What s/he should be doing instead is examining with you what other choices exist, that allow you to exit your relationship with dignity and self-respect. And to examine why you gave yourself permission to become an OW and therefore cause hurt to another marriage in that process.

It is too simplistic to say that you wouldn't have behaved like this if your marriage had been non-abusive and happy, because that doesn't entitle you to inflict pain on people who have done you no harm.

You therefore need some clarity and much more introspection on how you allowed yourself to do that and to stop blaming your marriage for that very separate behaviour.

missmollie · 11/12/2010 10:04

WWIFN - Believe me I have wrestled with my conscience about OM for months. I completely understand what you say. I am sure there is a case to answer about being a selfish OW.
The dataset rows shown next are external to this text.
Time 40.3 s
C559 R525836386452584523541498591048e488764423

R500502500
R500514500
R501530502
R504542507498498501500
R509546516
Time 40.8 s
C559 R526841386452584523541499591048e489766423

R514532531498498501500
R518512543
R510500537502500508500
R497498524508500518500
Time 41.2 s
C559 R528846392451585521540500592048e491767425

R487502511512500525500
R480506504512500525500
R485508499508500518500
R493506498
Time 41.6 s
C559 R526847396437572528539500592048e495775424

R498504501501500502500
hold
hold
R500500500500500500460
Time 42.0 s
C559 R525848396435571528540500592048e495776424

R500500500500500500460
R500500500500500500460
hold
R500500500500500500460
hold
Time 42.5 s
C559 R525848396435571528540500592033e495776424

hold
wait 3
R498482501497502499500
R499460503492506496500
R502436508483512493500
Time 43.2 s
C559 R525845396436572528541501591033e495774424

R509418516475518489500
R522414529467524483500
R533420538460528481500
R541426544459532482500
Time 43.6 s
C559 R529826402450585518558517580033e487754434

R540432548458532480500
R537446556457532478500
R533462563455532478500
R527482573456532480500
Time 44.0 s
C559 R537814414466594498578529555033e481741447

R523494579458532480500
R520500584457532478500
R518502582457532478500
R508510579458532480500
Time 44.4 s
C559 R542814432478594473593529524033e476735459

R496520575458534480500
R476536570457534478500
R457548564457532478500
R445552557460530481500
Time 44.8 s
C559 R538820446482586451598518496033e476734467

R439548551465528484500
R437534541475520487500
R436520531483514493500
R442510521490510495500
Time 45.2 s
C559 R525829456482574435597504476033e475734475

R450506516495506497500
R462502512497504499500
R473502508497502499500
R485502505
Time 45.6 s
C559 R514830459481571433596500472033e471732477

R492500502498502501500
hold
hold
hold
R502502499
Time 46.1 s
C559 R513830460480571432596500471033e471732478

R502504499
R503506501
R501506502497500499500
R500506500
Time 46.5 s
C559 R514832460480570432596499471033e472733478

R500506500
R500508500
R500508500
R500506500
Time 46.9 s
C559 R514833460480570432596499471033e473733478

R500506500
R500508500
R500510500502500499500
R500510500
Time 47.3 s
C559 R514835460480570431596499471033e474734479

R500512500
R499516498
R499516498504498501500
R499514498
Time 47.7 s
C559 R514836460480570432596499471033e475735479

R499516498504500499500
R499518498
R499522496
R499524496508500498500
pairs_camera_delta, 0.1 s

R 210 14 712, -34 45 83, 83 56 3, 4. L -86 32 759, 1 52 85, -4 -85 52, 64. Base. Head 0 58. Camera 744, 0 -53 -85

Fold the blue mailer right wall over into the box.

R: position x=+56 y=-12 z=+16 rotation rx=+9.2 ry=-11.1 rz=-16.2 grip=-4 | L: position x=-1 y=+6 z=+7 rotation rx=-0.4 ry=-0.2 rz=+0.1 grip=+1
But...I think the counsellor meant that through him I understood what kindness and consideration could be like between two people and what connection with someone really involved. He has always been supportive to me and suggested I go for counselling in the first place as he knew I was extremely unhappy. Since the counselling began in October I have deliberately cut our contact way back. It is now very very limited. In fact he is out of the country. We last saw each other briefly in September. During his absence I feel I have to get my marriage sorted one way or another and this is all consuming at the moment. OM is not a main character in this particular Act. I have felt this relentless effort of getting through each day is exhausting me (and this has been the case for years, not just since I met OM.) There is little fun or lightness. In the past, whenever I heard from OM we cheered each other up hugely, we had lots to talk about and it helped us both get through the day. I KNEW that was a situation that couldn't go on. Hence the counselling and now only the occasional e-mail.

OP posts:
WhenwillIfeelnormal · 11/12/2010 10:22

I'm glad there is some distance between you, which wasn't evident in your OP. I often read on here about how a kind, caring OM brings into sharp contrast, the faults of the abusive spouse. However, I am often struck by the incredible irony that a married OM is actually displaying abusive behaviours of his own, but because they aren't directed at you, this is conveniently overlooked.

From his wife's perspective, this friendship and physical intimacy with you, even if it has remained at kisses, could be regarded as abusive behaviour to her. Therefore, I think it helps to be more rational about this and to stop idealising a man who seems "kind", because what he's been doing and is still doing, is actually not kind at all.